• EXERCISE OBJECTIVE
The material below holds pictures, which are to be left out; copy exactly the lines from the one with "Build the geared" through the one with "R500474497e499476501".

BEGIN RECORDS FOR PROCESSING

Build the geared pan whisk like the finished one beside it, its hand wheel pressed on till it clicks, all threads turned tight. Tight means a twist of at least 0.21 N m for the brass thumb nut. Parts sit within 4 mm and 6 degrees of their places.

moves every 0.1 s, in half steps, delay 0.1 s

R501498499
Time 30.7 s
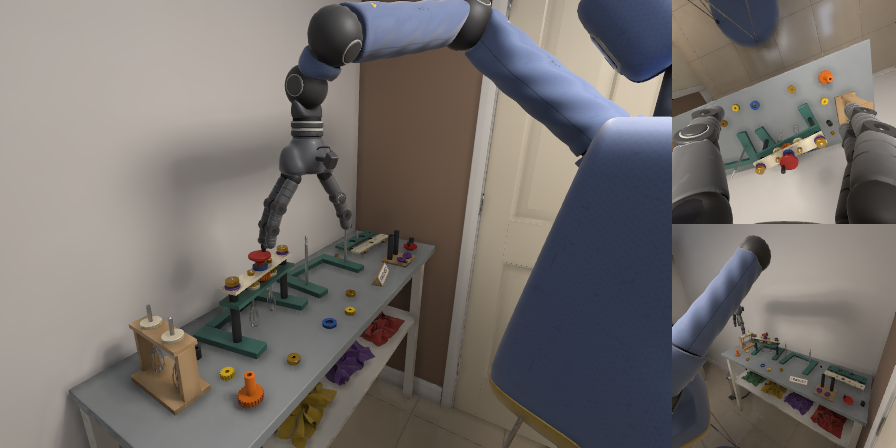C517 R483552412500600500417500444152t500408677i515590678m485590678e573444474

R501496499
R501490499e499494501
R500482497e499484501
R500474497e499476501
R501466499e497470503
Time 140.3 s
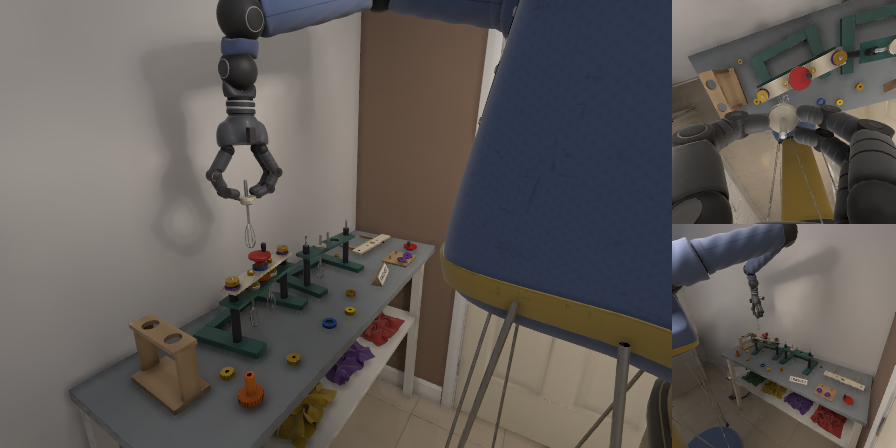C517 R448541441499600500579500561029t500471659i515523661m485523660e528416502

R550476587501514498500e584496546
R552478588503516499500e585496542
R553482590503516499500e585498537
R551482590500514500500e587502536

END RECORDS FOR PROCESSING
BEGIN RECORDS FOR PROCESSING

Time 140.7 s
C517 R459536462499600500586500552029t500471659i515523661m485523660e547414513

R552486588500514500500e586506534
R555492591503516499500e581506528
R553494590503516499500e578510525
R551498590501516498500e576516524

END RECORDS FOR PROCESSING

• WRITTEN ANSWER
Build the geared pan whisk like the finished one beside it, its hand wheel pressed on till it clicks, all threads turned tight. Tight means a twist of at least 0.21 N m for the brass thumb nut. Parts sit within 4 mm and 6 degrees of their places.

moves every 0.1 s, in half steps, delay 0.1 s

R501498499
Time 30.7 s
C517 R483552412500600500417500444152t500408677i515590678m485590678e573444474

R501496499
R501490499e499494501
R500482497e499484501
R500474497e499476501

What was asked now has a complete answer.